そうしたら、一気に株価に弾みがついたのだが、ここで素朴な疑問。金融緩和って、そんなにすごい特効薬だったのか。だったら、なぜ、これまでやらなかったのか。
とくに日本は自民党政権がずっと続いてきた。民主党政権なんてわずか3年半だ。自民党がその気になれば、とっくに日銀に大胆な金融緩和を実行させ、景気を上向かせることができたはずだ。そうすれば政権から転落することもなかっただろうに、おかしな話だ。
過去にこれほどの金融緩和を「やらなかった」「できなかった」理由はハッキリしている。それだけ危険で副作用があるからだ。では、その懸念はもう雲散霧消したのか。そこが問題だ。

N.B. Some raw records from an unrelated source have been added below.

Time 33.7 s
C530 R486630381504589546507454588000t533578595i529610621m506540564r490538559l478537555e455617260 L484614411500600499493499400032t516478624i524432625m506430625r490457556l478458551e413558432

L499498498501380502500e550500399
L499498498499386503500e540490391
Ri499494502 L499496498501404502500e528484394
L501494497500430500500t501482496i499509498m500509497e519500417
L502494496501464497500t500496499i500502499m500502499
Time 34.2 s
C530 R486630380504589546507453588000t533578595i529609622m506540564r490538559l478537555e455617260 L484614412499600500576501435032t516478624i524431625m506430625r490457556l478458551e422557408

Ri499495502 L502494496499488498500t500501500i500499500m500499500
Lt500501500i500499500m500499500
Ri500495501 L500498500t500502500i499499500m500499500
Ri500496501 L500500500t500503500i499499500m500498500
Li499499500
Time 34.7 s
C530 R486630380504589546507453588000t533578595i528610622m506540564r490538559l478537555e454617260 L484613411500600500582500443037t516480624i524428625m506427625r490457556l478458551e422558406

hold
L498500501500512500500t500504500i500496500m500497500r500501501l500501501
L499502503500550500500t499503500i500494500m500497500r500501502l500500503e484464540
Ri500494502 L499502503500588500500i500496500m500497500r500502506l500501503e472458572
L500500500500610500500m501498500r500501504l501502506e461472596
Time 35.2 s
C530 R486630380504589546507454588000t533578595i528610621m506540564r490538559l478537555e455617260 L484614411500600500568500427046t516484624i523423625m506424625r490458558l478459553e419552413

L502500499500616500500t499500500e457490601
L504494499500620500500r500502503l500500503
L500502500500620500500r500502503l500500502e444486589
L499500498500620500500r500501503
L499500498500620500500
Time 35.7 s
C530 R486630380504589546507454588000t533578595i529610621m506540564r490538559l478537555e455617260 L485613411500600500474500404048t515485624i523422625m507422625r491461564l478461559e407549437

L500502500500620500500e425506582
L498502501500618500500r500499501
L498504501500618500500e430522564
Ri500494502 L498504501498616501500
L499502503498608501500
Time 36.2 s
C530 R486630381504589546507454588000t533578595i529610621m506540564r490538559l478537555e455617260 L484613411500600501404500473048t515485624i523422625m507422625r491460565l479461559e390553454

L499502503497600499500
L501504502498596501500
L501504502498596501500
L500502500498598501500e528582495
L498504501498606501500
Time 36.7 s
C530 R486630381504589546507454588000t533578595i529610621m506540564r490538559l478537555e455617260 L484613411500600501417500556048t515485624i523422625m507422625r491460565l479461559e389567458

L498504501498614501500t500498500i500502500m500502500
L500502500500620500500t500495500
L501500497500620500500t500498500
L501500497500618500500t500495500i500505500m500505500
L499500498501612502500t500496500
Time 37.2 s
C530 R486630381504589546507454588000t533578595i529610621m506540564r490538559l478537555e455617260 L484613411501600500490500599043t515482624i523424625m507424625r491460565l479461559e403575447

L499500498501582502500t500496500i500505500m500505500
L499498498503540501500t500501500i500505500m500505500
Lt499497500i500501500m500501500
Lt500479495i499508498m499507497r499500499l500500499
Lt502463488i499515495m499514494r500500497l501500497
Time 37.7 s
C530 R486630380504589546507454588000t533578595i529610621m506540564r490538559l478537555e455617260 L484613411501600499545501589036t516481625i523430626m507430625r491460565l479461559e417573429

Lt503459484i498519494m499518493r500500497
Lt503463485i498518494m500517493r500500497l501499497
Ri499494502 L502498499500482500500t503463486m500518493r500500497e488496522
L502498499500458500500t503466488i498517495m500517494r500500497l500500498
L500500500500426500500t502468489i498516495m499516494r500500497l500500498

実は米国でもこんな政策を続けていて大丈夫なのか、と懸念する声が上がっている。レーガン政権で行政管理予算局長を務めたデビッド・ストックマン氏は、米紙ニューヨーク・タイムズに「FRBは金利をゼロに下げ、1時間6億ドルという信じがたい速さで紙幣を印刷している」と、こんな論文を寄せている。
〈米国は財政、道徳、知性の面で破綻している。FRBは将来圧倒されることになる通貨戦争を誘発した。今のバブルがはじけると崩壊を止めることはできなくなる〉
〈今後10年余りで政府の負債総額が今の17兆ドルから30兆ドルになり、対GDP比105%から150%に達するだろう。国の財政的崩壊はギリシャ・キプロス悲劇のように、少しずつ進行するだろう〉
株高に水を差すわけじゃないが、こういう声は絶対に貴重だ。
◆リーマン・ショックを招いた小泉金融緩和
日本だって同じことだ。「リフレはヤバい」の著者で慶大大学院准教授の小幡績氏はこう指摘する。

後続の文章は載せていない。